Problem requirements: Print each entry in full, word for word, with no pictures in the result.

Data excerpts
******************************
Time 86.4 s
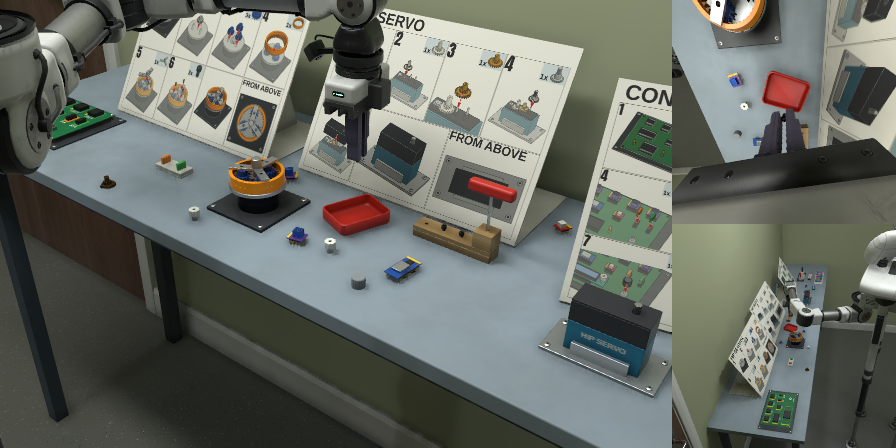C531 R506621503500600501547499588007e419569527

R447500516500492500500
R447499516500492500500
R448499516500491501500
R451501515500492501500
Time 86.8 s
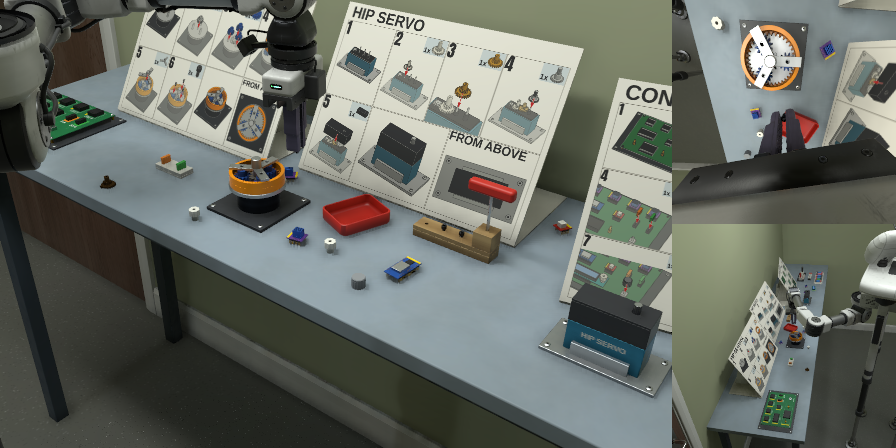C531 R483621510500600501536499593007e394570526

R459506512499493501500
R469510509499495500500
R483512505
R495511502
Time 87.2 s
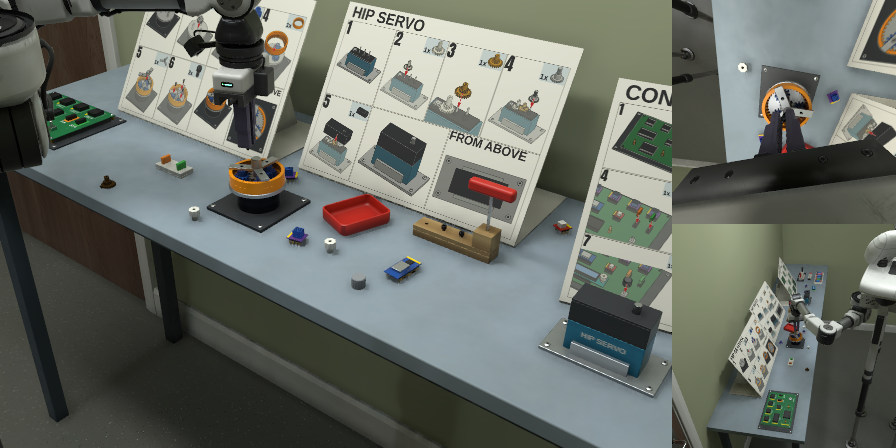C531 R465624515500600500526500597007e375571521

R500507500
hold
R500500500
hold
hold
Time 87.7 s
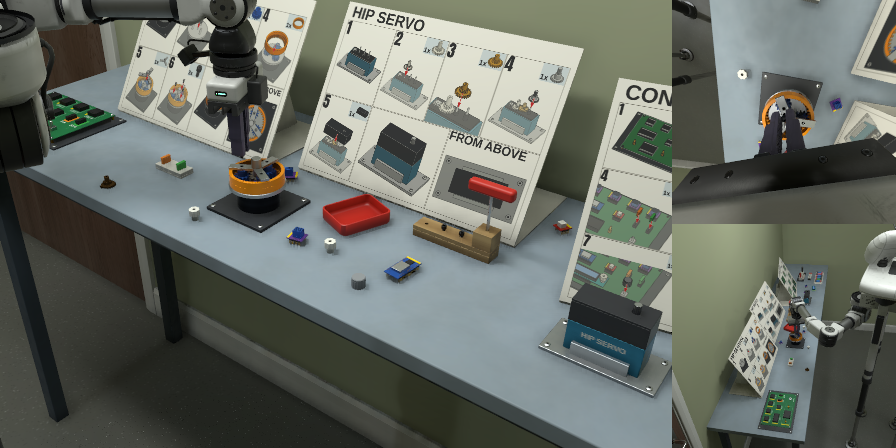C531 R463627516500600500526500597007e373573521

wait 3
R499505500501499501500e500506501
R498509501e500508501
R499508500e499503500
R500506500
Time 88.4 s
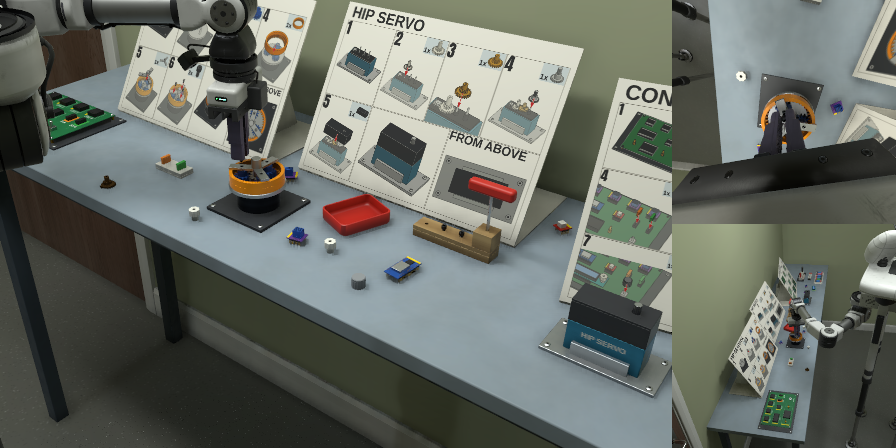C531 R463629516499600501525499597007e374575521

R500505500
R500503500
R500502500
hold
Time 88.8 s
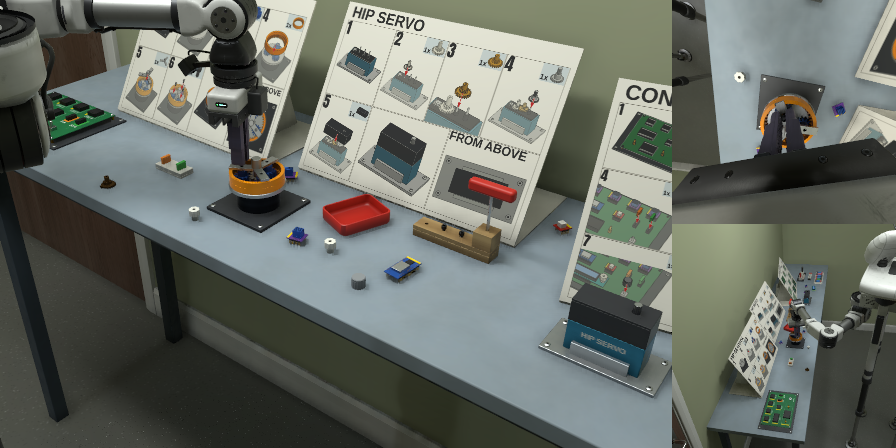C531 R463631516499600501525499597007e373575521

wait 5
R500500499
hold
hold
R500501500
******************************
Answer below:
Time 86.4 s
C531 R506621503500600501547499588007e419569527

R447500516500492500500
R447499516500492500500
R448499516500491501500
R451501515500492501500
Time 86.8 s
C531 R483621510500600501536499593007e394570526

R459506512499493501500
R469510509499495500500
R483512505
R495511502
Time 87.2 s
C531 R465624515500600500526500597007e375571521

R500507500
hold
R500500500
hold
hold
Time 87.7 s
C531 R463627516500600500526500597007e373573521

wait 3
R499505500501499501500e500506501
R498509501e500508501
R499508500e499503500
R500506500
Time 88.4 s
C531 R463629516499600501525499597007e374575521

R500505500
R500503500
R500502500
hold
Time 88.8 s
C531 R463631516499600501525499597007e373575521

wait 5
R500500499
hold
hold
R500501500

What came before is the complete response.